A superfluid is a curious state of matter that can flow without any friction. Superfluid systems that have been studied in the lab include helium-4; type-II superconductors; and Bose–Einstein condensates (BECs) – all of which exist at very low temperatures.

More than five decades ago, physicists suggested that some systems could exhibit crystalline order and superfluidity simultaneously in a unique state of matter called a supersolid. In such a state, the atoms would be described by the same wavefunction and are therefore delocalized across the entire crystal lattice. The order of the supersolid would therefore be defined by the nodes and antinodes of this wavefunction.

In 2004, Moses Chan of the Pennsylvania State University in the US and his PhD student Eun-Seong Kim reported observing a supersolid phase in superfluid helium-4. However, Chan and others have not been able to reproduce this result. Subsequently, researchers including Giovanni Modugno at Italy’s University of Pisa and Francesca Ferlaino at the University of Innsbruck in Austria have demonstrated evidence of supersolidity in BECs of magnetic atoms.

Irrotational behaviour

But until now, no-one had observed an important aspect of superfluidity in a supersolid: that a superfluid never carries bulk angular momentum. If a superfluid is placed in a container and the container is rotated at moderate angular velocity, it simply flows freely against the edges. As the angular momentum of the container increases, however, it becomes energetically costly to maintain the decoupling between the container and the superfluid. “Still, globally, the system is irrotational,” says Ferlaino; “So there’s really a necessity for the superfluid to heal itself from rotation.”
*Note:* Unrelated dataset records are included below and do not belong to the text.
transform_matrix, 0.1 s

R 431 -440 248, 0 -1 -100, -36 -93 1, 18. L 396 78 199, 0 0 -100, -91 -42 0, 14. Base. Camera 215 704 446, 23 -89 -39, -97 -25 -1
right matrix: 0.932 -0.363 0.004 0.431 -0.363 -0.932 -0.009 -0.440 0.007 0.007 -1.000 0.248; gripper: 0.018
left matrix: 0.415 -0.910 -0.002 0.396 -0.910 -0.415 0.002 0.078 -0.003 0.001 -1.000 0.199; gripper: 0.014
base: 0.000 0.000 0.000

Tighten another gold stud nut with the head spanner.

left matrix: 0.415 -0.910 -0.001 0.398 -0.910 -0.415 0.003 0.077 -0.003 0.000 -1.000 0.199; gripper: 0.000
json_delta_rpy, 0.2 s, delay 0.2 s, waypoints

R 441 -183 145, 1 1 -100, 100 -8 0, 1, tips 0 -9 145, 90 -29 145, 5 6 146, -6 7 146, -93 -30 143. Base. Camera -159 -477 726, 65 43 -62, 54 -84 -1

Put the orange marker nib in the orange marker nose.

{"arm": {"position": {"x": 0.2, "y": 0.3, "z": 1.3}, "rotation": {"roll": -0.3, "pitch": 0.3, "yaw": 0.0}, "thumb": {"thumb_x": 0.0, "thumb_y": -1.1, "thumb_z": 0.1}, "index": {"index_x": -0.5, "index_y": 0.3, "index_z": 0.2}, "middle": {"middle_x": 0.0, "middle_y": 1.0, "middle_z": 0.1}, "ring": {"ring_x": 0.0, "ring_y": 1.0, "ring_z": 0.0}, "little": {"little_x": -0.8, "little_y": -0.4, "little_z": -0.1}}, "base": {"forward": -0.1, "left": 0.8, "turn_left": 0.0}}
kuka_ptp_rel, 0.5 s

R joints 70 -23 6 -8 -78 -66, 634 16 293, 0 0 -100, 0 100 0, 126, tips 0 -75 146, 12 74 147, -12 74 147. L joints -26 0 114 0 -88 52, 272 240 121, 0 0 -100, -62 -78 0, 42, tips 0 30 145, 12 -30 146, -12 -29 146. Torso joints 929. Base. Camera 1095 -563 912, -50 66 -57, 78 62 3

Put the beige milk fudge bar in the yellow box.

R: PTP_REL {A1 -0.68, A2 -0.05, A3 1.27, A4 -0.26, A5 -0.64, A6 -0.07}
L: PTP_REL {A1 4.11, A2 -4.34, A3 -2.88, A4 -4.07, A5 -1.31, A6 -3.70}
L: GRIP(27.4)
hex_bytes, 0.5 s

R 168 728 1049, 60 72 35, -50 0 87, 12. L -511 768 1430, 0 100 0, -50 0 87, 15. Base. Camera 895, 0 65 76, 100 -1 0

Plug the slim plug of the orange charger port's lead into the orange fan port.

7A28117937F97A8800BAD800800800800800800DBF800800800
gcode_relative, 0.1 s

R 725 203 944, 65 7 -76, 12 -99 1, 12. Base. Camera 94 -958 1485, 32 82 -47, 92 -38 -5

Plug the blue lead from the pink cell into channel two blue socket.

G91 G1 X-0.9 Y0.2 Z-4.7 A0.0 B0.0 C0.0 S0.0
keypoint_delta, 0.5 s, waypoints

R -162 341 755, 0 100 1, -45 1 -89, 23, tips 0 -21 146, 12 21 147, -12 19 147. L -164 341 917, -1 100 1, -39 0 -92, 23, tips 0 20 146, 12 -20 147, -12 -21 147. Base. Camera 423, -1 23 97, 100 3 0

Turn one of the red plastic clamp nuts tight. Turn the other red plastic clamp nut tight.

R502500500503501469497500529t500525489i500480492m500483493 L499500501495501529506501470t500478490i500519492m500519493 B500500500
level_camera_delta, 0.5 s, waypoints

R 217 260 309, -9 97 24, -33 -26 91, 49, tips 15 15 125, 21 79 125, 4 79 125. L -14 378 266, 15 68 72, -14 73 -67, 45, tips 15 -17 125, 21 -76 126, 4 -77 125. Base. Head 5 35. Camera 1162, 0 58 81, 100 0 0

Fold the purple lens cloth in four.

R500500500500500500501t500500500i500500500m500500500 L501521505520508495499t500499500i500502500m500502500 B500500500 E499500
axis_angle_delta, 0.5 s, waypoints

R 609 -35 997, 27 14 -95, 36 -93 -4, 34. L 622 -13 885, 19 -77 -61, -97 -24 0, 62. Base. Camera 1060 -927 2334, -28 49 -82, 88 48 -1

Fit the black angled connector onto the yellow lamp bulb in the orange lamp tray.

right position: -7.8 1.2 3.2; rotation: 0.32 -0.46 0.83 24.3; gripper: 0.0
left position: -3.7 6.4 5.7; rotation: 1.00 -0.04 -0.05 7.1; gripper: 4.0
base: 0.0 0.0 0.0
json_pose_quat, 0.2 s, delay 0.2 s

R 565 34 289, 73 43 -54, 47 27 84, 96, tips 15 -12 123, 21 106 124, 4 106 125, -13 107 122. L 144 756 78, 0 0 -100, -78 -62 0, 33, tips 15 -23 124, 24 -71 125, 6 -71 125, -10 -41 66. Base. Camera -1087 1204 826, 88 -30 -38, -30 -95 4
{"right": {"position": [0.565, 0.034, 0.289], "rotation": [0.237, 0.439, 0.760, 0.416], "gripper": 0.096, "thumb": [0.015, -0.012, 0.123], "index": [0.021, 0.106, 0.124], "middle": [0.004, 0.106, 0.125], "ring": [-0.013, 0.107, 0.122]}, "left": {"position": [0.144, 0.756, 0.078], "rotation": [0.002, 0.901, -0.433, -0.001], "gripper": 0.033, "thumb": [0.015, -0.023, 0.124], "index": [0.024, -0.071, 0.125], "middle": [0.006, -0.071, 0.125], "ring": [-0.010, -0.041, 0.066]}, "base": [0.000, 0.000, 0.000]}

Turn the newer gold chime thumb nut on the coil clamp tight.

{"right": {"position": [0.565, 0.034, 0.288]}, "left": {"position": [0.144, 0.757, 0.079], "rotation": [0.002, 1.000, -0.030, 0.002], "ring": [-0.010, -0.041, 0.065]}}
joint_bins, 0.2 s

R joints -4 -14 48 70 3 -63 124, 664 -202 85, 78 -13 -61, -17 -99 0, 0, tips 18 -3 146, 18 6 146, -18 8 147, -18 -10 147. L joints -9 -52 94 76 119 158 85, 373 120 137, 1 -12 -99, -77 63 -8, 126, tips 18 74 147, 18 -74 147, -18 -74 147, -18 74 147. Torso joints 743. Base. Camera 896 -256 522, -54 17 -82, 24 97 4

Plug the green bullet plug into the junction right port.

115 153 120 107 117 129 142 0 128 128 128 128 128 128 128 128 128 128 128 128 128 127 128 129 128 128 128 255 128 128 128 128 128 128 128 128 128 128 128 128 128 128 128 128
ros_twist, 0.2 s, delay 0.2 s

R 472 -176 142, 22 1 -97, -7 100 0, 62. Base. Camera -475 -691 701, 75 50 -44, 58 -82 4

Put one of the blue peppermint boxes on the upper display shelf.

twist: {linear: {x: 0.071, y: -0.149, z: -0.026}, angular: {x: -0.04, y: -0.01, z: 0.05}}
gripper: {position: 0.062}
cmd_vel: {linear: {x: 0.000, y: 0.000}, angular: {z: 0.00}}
In a normal superfluid, this “healing” occurs by the formation of small, quantized vortices that dissipate the angular momentum, allowing the system to remain globally irrotational. “In an ordinary superfluid that’s not modulated in space [the vortices] form a kind of triangular structure called an Abrikosov lattice, because that’s the structure that minimizes their energy,” explains Ferlaino. It was unclear how the vortices might sit inside a supersolid lattice.

In the new work, Ferlaino and colleagues at the University of Innsbruck utilized a technique called magnetostirring to rotate a BEC of magnetic dysprosium-164 atoms. They caused the atoms to rotate simply by rotating the magnetic field. “That’s the beauty: it’s so simple but nobody had thought about this before,” says Ferlaino.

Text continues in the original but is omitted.